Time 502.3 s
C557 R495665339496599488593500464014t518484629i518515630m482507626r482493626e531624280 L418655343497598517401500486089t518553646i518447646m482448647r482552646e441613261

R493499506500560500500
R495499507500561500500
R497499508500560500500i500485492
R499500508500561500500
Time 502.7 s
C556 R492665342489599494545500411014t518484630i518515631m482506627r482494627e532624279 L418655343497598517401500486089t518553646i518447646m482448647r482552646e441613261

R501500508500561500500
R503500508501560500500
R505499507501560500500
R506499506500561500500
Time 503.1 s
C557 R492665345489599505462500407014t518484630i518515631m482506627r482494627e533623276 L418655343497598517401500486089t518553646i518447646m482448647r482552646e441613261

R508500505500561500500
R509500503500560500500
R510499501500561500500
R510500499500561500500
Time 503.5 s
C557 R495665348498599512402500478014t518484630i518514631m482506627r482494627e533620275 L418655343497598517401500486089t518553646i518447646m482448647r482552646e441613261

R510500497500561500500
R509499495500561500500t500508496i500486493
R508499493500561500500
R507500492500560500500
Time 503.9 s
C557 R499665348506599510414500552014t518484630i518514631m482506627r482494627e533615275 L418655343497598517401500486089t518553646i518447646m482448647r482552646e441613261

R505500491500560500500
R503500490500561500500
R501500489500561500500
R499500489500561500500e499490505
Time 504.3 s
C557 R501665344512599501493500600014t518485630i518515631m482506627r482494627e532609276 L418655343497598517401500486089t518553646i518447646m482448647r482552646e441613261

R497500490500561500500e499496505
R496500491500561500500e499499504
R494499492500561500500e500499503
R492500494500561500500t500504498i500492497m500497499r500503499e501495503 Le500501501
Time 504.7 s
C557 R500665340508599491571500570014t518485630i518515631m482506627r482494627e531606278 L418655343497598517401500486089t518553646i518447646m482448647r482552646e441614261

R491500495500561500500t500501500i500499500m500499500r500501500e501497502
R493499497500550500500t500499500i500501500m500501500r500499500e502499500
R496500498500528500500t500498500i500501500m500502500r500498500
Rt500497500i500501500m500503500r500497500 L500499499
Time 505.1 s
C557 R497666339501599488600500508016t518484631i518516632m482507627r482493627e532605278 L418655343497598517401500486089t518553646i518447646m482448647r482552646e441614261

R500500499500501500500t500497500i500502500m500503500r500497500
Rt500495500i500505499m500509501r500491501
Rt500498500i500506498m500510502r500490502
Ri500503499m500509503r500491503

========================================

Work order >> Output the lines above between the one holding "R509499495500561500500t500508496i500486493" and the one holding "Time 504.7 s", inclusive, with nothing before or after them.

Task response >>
R509499495500561500500t500508496i500486493
R508499493500561500500
R507500492500560500500
Time 503.9 s
C557 R499665348506599510414500552014t518484630i518514631m482506627r482494627e533615275 L418655343497598517401500486089t518553646i518447646m482448647r482552646e441613261

R505500491500560500500
R503500490500561500500
R501500489500561500500
R499500489500561500500e499490505
Time 504.3 s
C557 R501665344512599501493500600014t518485630i518515631m482506627r482494627e532609276 L418655343497598517401500486089t518553646i518447646m482448647r482552646e441613261

R497500490500561500500e499496505
R496500491500561500500e499499504
R494499492500561500500e500499503
R492500494500561500500t500504498i500492497m500497499r500503499e501495503 Le500501501
Time 504.7 s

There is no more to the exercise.